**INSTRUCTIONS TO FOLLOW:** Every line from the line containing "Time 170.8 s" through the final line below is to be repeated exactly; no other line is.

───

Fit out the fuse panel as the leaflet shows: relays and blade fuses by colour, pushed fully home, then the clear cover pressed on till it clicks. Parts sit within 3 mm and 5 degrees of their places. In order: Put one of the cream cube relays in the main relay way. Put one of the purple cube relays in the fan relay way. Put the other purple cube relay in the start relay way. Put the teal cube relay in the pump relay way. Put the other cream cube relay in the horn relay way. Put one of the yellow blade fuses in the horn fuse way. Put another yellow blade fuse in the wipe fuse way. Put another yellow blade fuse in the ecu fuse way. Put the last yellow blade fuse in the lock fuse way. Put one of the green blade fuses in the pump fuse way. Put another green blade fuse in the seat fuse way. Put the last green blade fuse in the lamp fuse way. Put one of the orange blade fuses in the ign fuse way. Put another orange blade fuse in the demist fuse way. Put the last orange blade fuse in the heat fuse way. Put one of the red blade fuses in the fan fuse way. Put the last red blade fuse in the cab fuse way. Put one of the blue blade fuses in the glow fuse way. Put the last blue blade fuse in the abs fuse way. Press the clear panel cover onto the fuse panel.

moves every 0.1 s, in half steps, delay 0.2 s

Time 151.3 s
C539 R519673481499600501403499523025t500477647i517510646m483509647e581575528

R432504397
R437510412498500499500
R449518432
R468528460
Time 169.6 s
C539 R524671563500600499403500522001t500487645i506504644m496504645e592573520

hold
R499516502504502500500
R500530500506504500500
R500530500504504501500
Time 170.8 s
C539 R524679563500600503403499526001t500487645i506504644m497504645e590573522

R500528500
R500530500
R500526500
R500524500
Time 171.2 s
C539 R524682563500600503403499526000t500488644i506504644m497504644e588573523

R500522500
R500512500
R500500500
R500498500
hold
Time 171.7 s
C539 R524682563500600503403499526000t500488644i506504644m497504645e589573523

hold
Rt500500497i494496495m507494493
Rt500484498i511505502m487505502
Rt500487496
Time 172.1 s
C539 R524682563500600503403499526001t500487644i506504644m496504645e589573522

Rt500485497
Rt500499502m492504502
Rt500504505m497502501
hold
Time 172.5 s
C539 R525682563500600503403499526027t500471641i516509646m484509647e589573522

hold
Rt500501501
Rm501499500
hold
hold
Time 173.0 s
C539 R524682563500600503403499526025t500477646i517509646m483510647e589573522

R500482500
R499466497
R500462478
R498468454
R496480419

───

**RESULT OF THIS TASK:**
Time 170.8 s
C539 R524679563500600503403499526001t500487645i506504644m497504645e590573522

R500528500
R500530500
R500526500
R500524500
Time 171.2 s
C539 R524682563500600503403499526000t500488644i506504644m497504644e588573523

R500522500
R500512500
R500500500
R500498500
hold
Time 171.7 s
C539 R524682563500600503403499526000t500488644i506504644m497504645e589573523

hold
Rt500500497i494496495m507494493
Rt500484498i511505502m487505502
Rt500487496
Time 172.1 s
C539 R524682563500600503403499526001t500487644i506504644m496504645e589573522

Rt500485497
Rt500499502m492504502
Rt500504505m497502501
hold
Time 172.5 s
C539 R525682563500600503403499526027t500471641i516509646m484509647e589573522

hold
Rt500501501
Rm501499500
hold
hold
Time 173.0 s
C539 R524682563500600503403499526025t500477646i517509646m483510647e589573522

R500482500
R499466497
R500462478
R498468454
R496480419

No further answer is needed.